Varne, T. (ALTUS Intervention) | Jorgensen, E. (ALTUS Intervention) | Gjertsen, J. (ALTUS Intervention) | Osugo, L. (Qinterra Technologies) | Friedberg, R. (Island Offshore) | Halvorsen, E. C. (TechnipFMC)
AbstractThis paper describes the approach, experience and results achieved by a North Sea operator (the Operator) when using purpose-built riserless light well intervention (RLWI) vessels to perform continuous well intervention operations on its subsea fields over the last 10 years. Using RLWI vessels on a continuous basis, the Operator has been able to; achieve a high intervention intensity on its subsea wells (345% increase—from 11 wells in 2006 to 49 wells in 2016), lower the intervention cost per well and improve field recovery factors. The contributory factors to these successes that are covered in this paper are: –Continuous improvements in efficiency during all stages of the intervention operation. This has resulted in the capacity to perform more interventions and hence a lower intervention cost per well.

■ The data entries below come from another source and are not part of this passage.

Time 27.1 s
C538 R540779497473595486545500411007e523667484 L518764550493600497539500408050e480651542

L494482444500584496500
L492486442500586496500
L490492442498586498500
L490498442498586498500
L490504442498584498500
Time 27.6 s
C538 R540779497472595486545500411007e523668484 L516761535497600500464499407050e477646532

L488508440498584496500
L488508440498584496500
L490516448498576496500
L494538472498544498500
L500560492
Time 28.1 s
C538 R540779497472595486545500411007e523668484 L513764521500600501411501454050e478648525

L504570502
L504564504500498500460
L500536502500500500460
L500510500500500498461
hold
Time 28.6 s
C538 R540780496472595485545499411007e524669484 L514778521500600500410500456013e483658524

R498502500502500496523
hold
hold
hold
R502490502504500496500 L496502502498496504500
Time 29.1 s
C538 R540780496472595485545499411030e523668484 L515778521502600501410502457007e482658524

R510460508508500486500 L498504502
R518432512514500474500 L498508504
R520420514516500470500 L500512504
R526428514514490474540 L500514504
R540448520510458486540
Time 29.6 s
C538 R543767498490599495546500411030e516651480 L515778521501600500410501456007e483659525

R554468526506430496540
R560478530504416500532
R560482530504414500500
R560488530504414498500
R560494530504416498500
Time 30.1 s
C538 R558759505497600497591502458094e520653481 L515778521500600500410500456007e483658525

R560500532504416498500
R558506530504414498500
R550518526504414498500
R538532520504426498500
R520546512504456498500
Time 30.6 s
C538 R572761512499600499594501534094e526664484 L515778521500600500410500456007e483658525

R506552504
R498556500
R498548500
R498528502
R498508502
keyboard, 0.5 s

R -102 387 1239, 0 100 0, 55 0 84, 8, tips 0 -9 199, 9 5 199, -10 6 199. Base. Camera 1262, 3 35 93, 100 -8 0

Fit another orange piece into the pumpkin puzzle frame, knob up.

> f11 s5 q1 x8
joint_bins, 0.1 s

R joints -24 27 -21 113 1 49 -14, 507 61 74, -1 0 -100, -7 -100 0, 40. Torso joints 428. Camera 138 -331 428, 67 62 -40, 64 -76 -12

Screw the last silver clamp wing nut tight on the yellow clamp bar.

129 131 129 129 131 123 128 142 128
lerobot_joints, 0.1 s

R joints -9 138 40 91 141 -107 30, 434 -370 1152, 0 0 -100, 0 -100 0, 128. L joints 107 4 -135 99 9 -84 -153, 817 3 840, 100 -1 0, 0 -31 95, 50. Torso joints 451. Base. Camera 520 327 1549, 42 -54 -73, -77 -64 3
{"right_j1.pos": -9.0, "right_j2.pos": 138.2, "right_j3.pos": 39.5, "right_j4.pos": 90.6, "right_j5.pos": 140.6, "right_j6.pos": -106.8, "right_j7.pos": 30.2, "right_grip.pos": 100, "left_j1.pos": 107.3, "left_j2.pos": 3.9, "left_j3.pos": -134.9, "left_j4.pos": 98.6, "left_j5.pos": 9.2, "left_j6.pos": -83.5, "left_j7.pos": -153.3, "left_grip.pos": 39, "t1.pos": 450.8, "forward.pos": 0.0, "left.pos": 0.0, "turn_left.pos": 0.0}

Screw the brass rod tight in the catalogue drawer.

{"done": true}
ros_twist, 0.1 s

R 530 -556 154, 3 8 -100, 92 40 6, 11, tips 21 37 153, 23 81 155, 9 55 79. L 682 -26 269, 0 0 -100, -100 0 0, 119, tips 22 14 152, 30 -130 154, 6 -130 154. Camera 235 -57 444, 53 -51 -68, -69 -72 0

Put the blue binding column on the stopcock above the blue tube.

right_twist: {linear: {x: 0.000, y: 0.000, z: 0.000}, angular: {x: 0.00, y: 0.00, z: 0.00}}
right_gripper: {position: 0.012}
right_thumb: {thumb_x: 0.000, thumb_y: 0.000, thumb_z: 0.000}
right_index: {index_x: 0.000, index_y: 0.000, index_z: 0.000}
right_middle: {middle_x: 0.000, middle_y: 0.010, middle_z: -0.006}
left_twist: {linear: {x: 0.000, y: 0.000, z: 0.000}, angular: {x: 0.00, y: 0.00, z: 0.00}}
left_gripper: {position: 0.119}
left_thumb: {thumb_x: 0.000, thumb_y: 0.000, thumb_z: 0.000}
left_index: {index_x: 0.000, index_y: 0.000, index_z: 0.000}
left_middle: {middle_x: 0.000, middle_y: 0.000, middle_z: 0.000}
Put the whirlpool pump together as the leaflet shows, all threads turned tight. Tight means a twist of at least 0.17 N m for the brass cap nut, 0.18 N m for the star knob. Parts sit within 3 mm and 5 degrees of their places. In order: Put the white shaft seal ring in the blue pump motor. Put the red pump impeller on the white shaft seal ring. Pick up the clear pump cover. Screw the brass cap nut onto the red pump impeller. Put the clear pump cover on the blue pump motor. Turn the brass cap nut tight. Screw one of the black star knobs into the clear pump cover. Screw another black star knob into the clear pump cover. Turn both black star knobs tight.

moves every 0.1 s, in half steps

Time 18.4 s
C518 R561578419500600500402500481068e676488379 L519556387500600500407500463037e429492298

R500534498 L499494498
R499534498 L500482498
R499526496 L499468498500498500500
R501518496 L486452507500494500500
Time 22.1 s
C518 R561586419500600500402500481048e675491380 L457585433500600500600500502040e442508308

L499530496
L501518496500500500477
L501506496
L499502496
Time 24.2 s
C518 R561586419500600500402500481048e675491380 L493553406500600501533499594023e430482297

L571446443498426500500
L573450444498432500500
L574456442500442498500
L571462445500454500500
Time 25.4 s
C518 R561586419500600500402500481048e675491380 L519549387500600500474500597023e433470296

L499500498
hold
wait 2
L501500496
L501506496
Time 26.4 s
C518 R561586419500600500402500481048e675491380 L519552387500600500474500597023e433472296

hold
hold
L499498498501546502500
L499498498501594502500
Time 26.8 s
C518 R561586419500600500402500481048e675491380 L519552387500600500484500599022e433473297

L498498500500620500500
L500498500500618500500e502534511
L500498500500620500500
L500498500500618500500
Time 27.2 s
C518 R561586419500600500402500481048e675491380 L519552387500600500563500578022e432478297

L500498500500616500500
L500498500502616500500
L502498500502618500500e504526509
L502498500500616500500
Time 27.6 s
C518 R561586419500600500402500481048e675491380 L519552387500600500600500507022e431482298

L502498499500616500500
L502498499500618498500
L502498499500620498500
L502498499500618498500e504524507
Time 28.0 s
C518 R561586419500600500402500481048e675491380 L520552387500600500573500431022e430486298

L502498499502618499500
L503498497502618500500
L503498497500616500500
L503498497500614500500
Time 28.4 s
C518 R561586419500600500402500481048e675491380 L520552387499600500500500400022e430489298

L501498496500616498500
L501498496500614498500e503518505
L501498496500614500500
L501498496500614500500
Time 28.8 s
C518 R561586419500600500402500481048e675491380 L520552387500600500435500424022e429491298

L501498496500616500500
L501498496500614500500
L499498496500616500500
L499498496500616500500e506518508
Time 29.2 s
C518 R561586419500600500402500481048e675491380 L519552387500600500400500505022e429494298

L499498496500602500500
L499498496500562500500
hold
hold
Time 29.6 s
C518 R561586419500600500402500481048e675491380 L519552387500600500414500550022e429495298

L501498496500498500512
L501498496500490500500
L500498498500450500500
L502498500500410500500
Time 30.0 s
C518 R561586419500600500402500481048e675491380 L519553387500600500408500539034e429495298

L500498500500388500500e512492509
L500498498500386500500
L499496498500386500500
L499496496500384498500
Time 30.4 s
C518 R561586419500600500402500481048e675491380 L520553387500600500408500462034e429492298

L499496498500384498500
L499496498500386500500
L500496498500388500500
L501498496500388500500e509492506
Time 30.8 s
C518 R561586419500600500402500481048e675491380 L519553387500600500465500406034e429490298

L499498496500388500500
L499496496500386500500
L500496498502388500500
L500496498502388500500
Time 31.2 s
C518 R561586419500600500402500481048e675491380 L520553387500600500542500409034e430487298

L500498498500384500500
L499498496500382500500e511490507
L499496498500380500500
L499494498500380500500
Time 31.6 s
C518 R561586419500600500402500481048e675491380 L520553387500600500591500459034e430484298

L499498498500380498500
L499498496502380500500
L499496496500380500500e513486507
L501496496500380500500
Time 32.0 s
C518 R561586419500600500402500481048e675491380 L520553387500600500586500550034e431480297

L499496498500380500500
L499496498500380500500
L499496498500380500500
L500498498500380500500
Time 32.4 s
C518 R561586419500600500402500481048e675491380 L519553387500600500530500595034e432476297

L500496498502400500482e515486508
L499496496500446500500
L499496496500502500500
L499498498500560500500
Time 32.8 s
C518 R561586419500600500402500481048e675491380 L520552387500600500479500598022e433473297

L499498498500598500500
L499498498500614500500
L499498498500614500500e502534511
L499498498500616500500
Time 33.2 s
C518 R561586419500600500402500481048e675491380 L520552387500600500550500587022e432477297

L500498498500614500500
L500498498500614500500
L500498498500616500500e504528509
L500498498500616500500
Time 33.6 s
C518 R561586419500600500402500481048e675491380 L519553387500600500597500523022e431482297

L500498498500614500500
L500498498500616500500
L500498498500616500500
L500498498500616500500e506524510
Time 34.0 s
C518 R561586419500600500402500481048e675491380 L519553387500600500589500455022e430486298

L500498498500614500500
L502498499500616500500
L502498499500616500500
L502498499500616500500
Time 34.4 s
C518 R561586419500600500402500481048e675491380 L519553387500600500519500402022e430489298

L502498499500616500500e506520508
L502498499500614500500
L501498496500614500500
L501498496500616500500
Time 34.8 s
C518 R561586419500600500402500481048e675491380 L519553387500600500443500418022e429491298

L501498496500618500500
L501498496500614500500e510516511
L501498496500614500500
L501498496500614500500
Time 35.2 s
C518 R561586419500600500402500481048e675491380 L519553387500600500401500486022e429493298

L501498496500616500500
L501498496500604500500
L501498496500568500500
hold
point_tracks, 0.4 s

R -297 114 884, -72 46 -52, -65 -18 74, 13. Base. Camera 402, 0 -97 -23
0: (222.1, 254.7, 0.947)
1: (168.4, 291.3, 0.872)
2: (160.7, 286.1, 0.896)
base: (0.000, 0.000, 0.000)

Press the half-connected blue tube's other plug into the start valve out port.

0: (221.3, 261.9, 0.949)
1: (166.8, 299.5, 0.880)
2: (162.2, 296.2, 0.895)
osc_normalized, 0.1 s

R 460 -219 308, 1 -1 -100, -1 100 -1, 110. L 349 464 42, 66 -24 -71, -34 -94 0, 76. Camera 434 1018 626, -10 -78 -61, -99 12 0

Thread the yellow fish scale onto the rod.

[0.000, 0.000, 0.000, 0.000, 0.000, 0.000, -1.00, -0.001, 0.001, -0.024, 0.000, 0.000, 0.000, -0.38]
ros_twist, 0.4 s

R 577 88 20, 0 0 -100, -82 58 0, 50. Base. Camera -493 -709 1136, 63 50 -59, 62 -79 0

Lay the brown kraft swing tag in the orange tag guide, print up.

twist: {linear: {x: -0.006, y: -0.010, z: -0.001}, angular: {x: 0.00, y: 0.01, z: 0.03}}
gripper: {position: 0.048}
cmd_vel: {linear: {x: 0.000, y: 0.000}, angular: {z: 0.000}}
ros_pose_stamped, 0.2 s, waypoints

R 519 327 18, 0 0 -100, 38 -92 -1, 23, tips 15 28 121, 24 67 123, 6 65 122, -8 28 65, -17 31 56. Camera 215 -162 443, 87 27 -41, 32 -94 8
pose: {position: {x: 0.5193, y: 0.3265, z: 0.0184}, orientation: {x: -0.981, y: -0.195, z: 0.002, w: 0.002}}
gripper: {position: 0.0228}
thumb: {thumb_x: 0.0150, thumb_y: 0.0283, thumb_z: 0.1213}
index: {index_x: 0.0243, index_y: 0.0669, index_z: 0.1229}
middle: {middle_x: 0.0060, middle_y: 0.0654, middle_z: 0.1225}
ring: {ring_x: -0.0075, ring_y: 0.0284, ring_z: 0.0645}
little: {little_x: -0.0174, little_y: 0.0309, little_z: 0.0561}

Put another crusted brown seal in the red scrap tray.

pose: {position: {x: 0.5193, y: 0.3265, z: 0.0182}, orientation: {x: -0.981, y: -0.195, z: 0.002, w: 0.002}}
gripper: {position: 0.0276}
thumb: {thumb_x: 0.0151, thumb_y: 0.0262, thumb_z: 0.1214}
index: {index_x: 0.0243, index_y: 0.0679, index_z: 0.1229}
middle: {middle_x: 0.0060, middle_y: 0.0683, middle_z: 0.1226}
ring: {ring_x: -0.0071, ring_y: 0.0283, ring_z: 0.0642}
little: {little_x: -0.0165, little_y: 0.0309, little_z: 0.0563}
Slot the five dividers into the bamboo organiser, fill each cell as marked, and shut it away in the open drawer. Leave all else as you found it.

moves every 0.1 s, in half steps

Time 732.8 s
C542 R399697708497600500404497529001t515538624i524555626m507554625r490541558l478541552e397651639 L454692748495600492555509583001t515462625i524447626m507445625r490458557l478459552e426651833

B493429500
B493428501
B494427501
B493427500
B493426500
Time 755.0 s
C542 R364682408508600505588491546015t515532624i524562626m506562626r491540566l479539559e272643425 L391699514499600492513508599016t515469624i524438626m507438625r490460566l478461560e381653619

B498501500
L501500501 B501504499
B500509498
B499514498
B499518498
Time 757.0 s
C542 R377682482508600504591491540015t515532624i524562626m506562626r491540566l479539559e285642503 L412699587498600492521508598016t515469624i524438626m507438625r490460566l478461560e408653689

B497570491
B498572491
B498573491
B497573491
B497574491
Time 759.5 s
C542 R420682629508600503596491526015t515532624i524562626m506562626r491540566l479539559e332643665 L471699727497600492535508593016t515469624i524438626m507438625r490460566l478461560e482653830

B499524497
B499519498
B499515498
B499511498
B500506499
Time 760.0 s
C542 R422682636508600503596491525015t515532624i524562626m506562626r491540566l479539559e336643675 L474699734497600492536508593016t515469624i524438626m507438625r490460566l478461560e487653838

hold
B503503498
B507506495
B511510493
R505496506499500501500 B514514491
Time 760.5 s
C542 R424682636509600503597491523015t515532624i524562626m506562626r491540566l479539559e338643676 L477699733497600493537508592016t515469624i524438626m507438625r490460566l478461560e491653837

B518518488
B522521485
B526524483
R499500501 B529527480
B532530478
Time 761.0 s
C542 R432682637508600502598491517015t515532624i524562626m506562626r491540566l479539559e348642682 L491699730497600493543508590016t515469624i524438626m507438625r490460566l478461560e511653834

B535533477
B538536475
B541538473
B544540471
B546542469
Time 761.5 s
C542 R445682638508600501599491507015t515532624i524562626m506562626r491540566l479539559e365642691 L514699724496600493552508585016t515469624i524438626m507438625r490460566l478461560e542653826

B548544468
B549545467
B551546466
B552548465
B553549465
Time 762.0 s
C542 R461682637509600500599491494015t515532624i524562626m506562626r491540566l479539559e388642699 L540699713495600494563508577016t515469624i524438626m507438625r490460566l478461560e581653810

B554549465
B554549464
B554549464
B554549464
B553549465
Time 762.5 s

Specifically, over the last 10 years, there has been a 60% decrease in the average number of days to perform an operation.–Improved reservoir management, as a result of regular data acquisition of production and saturation monitoring logs.–Introduction of new technologies and the improved robustness of powered mechanical intervention systems. This has enabled more complex intervention work scopes, such as milling and manipulation of completion components, which would previously have required a modular offshore drilling unit (MODU).The next target, is to reach water depths deeper than 1500 m. Some of the main challenges and equipment upgrades required to work at these depths are discussed.